Jens was doing the paperwork and Andreas was in the middle of brewing the Norwegian Wood which uses juniper branches hand picked by Jens and his wife the evening before in the local forest. Now that’s fresh ingredients!

Jens was a great host offering us several interesting beers.  He also informed us there was a brew pub opening in Oslo later that night.  This opening is the first in Oslo in twenty years.

We plotted the map and found our way to the brewery. It was a nice walk and it is always fascinating to see the sites on foot while getting deeper into the locals life and away from the tourist spots.

What a great surprise. Schous Bryggeri, a grand building with the statue of a brewer atop was visible from down the street!

The entrance looked like a speakeasy and led us deep below to an all brick cellar where the copper brewing kettles were nestled into many corners.  The dimly lit interior was filled with Friday night beer lovers.

Jens and his wife Helen introduced us to several people, enjoyed some beer before we headed out for dinner.  One of the owner/brewers use to brew with Jens at HaandBryggeriet before going out on his own.
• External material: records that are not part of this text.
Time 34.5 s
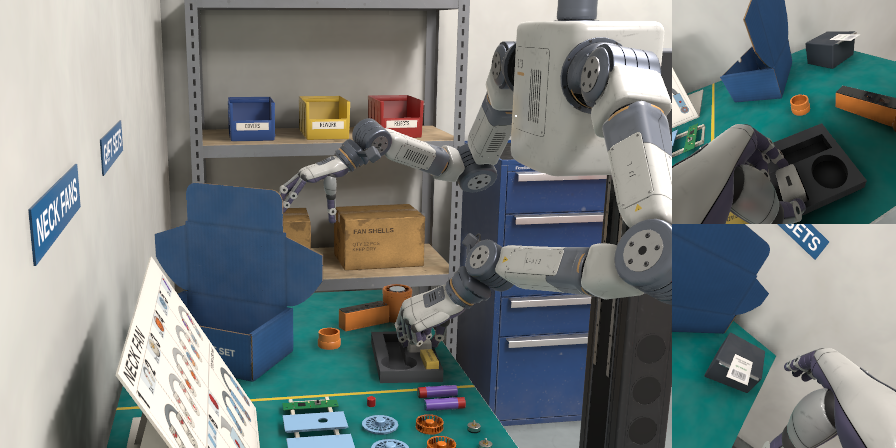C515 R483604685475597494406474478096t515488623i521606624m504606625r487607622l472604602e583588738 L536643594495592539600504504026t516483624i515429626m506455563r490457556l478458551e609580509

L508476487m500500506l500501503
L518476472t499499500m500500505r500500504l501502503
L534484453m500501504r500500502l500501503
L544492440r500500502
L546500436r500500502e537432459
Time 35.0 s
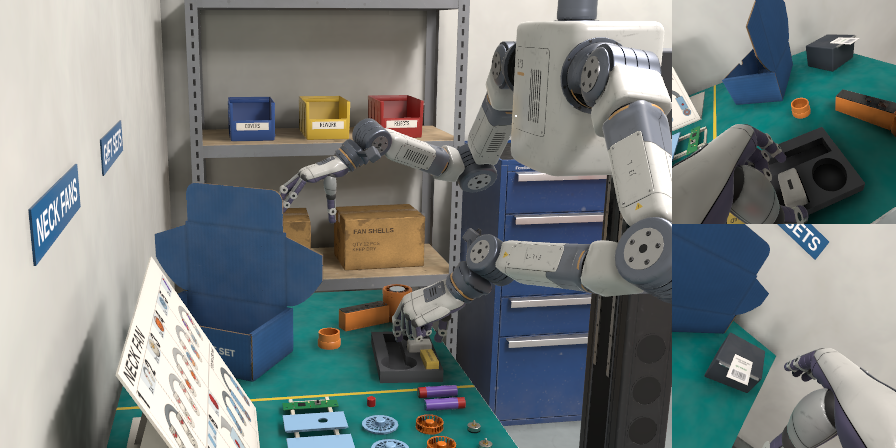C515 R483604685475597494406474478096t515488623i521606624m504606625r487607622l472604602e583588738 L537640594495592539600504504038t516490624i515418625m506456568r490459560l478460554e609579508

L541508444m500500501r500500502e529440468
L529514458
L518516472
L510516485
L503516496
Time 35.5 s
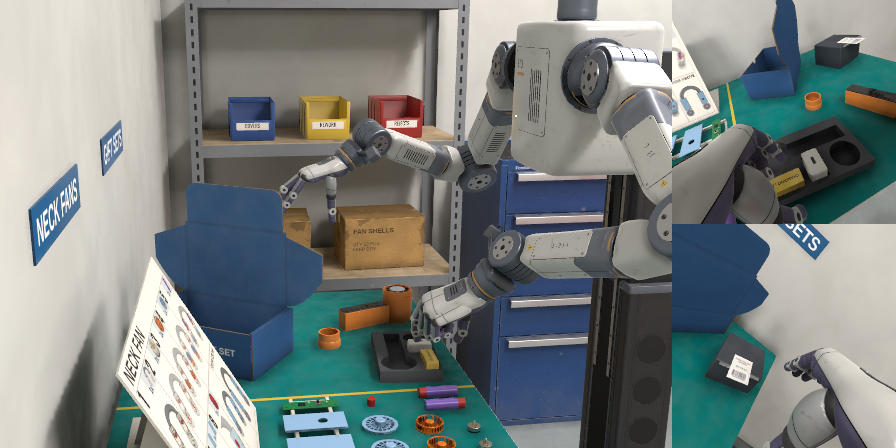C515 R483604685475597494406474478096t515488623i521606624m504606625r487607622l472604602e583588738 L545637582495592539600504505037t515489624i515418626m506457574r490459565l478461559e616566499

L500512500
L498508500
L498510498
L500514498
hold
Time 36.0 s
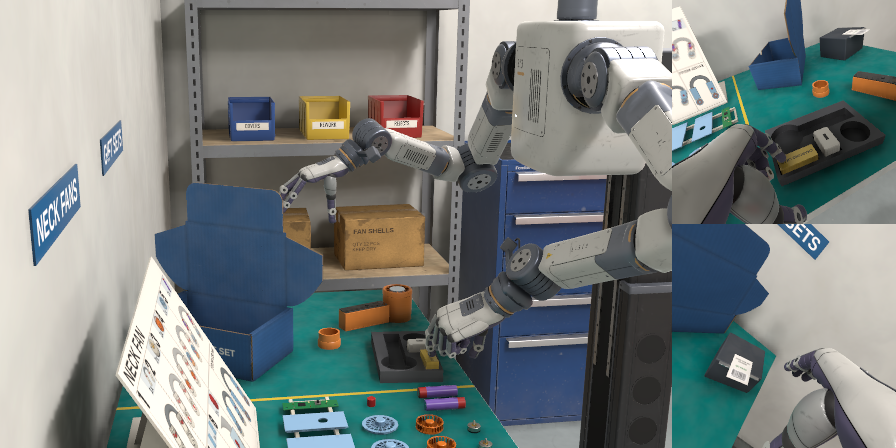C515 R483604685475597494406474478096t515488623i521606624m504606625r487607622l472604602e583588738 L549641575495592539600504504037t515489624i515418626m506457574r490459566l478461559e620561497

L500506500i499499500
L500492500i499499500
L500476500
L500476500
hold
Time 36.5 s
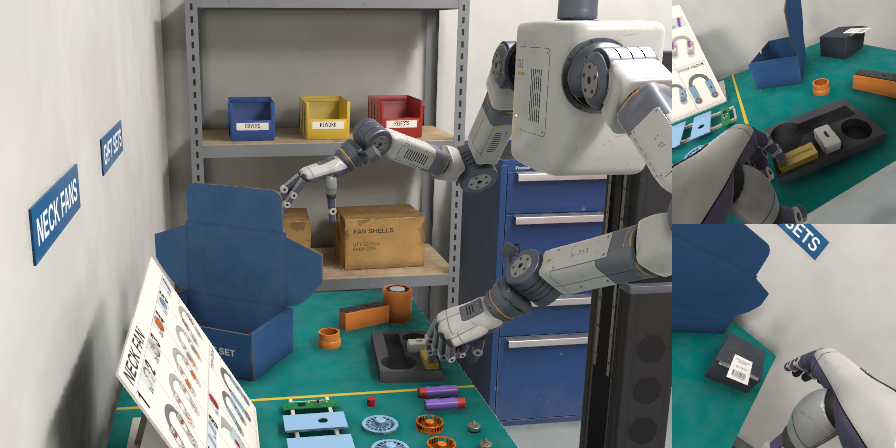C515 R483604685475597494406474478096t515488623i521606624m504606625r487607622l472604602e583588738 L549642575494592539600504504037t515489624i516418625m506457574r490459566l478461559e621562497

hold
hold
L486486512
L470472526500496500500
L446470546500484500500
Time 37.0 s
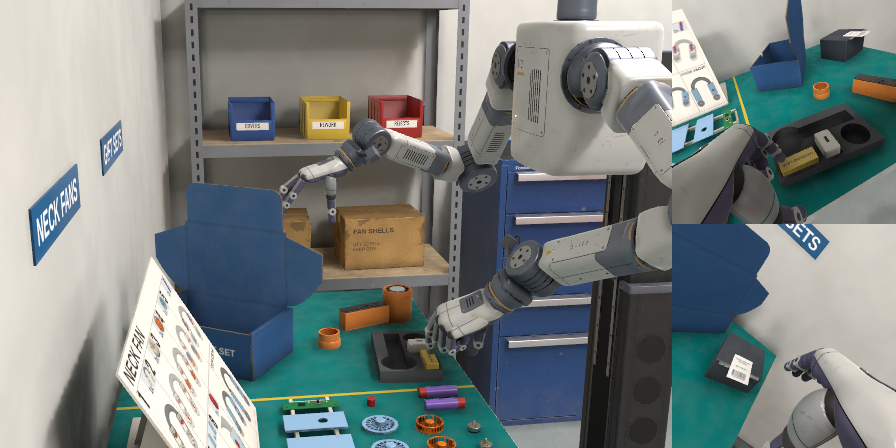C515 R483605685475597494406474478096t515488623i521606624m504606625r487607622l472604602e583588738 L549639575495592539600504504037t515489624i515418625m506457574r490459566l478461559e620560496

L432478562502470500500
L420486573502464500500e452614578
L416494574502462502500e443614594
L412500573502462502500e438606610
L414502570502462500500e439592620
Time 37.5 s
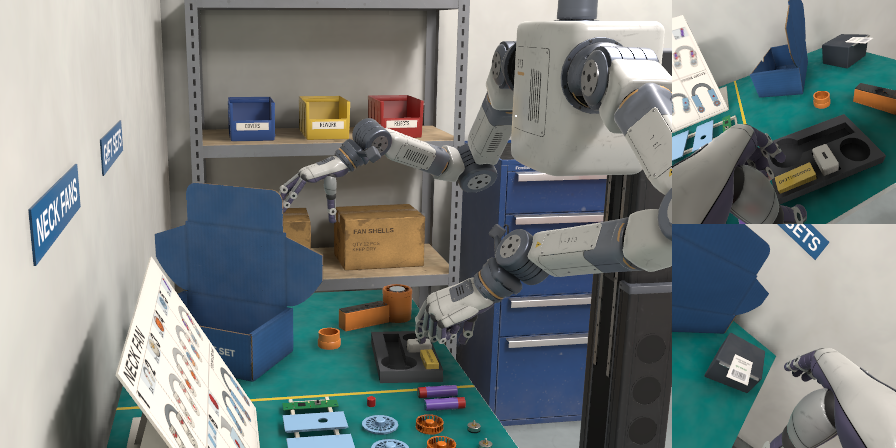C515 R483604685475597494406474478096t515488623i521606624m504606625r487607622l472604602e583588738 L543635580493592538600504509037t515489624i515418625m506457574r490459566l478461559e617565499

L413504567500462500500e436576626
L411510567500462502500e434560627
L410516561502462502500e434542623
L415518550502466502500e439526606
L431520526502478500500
We find the beer in Scandinavia to be expensive.  We heard that the Norwegians drink in Sweden to save money, the Swedes go to Denmark; and the Danes go to Germany. Go figure!

Stockholm, Sweden 10/02-10/05

Stockholm is a major city made up of several small islands connected with waterways, roadways, and pedestrian ways. It’s a robust people city with plenty of easily accessible parks. One park is named Hofgarten Park. The park was built with a focus on growing hops so that the labourers who built Stockholm could have their daily two liter supply of beer!
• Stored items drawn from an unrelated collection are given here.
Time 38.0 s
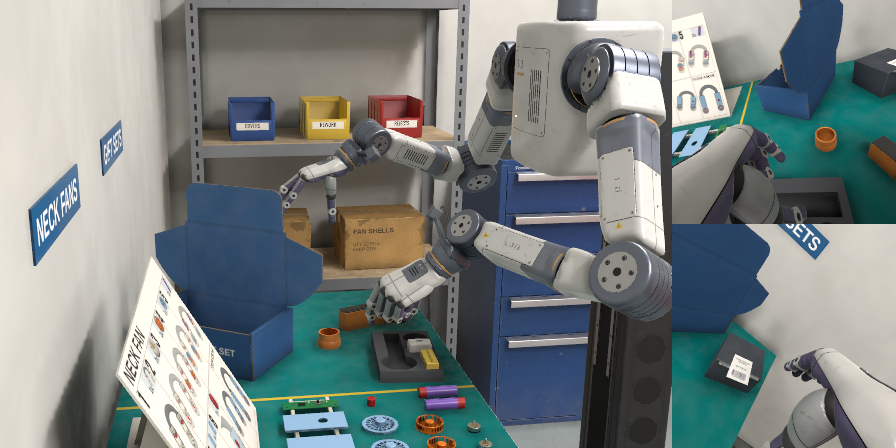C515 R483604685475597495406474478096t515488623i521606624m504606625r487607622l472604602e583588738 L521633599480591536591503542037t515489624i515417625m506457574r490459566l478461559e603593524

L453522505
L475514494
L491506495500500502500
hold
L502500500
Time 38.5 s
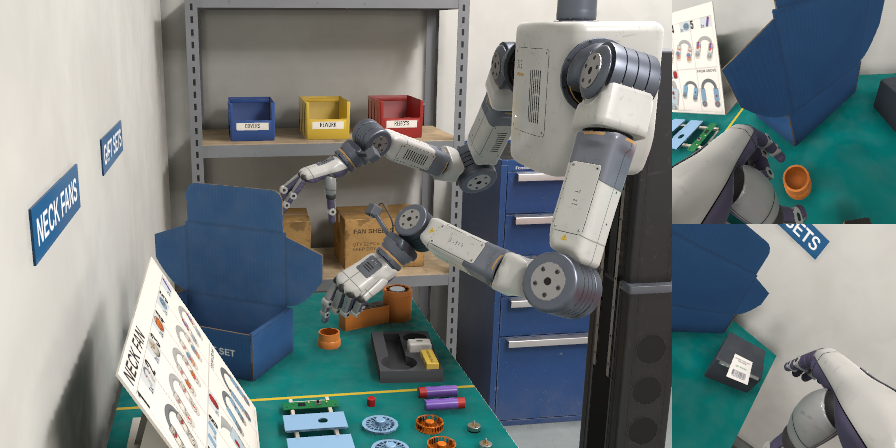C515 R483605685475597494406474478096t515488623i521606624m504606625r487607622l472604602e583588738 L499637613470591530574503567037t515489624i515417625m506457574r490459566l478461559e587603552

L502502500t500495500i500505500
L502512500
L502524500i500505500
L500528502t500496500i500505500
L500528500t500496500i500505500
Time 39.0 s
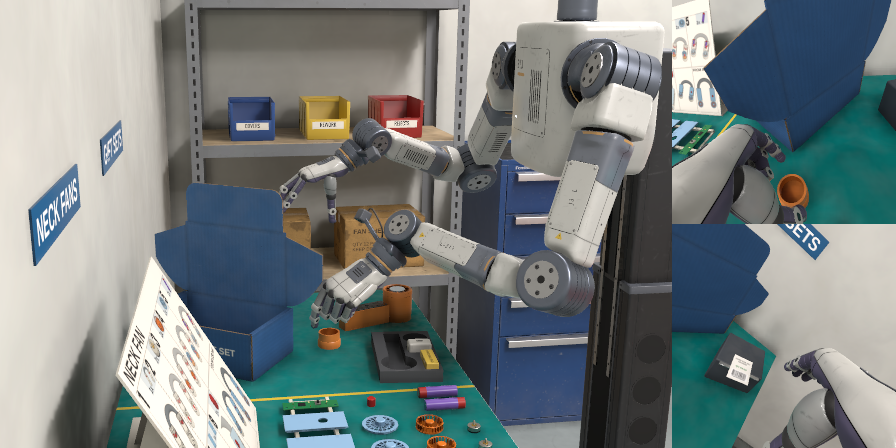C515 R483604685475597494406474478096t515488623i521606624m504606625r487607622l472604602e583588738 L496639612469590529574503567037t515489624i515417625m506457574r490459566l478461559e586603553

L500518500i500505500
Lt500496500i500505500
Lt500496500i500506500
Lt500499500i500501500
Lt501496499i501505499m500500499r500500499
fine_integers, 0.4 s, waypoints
The Royal Palace is located in the Old Town, an area called Stella Gami, which seems like the center of all the islands.  There are boats everywhere, similar to Ft. Lauderdale, Florida.

Our first stop after our long trek was Monk’s, a solid beer place.  We bellied up to the bar, met our bartender from Atlanta, and asked for a list of Swedish brewed beers.  “None here” was the reply.  Monk’s had a fantastic collection of world beers, including the USA.  I enjoyed a Goose Island Bourbon County stout which I can’t buy at home. Okay, maybe we’ll find some Swedish beers tomorrow. 
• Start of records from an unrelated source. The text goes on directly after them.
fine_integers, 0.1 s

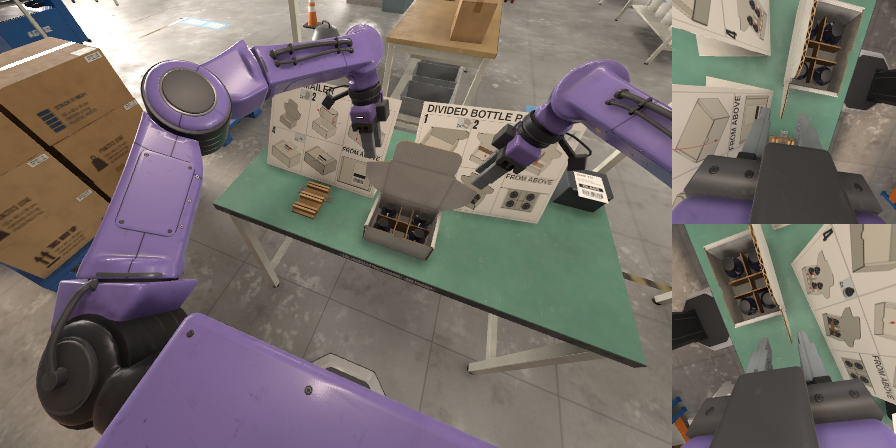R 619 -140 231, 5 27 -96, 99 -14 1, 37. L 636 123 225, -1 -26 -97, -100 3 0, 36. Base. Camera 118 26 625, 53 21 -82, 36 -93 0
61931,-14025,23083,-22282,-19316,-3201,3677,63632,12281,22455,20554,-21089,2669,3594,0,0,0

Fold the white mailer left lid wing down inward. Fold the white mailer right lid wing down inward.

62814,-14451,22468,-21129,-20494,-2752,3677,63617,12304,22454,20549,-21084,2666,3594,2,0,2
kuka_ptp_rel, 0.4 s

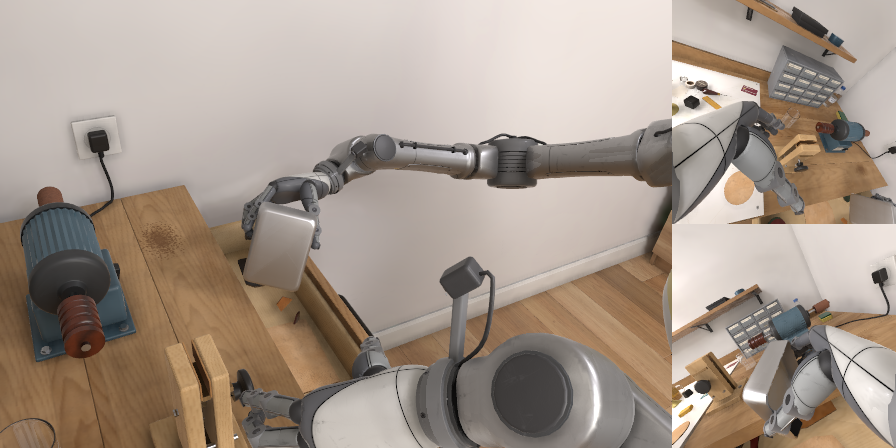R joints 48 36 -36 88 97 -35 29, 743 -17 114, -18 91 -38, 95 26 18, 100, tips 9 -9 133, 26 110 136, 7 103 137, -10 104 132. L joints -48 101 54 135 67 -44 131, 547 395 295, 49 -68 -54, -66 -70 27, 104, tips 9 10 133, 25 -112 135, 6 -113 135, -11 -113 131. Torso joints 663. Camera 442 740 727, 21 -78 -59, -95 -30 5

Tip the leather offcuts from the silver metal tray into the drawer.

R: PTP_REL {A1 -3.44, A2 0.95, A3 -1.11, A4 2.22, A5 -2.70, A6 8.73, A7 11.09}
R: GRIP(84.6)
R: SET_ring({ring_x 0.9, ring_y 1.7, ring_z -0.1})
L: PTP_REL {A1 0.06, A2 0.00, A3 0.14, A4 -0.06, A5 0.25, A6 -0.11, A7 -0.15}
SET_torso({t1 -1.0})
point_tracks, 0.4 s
Using the Hop On…Hop Off Tourist Bus to get ourselves oriented, we noticed many taverns were either Irish, German, English or Belgium design.  One stop was Wirstroms Pub which has been around for several hundred years. They had a good list of English and Irish beers, but only a mass produced Swede beer.

In our next stop we found a tasty Swedish pilsner and dark ale brewed by Nils Oscar.  The owner gave us a local beer pamphlet; a brochure produced by the Swedish Beer Consumers Association. Just down the street was Glennfiddich Warehouse No. 68 on the map.  It’s menu listed 18 Sweddish microbrews.  We tried several.  The Wisby Sitting Bull Dog was an IPA at 6.4% and was pretty good. Other breweries were Oppigards, Jamptlands, Nils, Norrlands, and Helsinge.  We tried several styles but all seemed to fall just short of fullfilling our taste buds.
Walking home one night, still a little thirsty and hungry,our ‘travel brains’ wanted Swedish, our tastebuds screamed for flavor …, so, we went for the Belgians. 

We remembered one from our list we hadn’t gone to yet, The Duvel Cafe.  Bring on the Duvel and the Maredsous and mussells.  Oh, to see their fantasticly displayed beer cellar at the heart of the restaurant ~ any collector would be envious.  Most impressive. Those Swedes really appreciate their Belgian beers!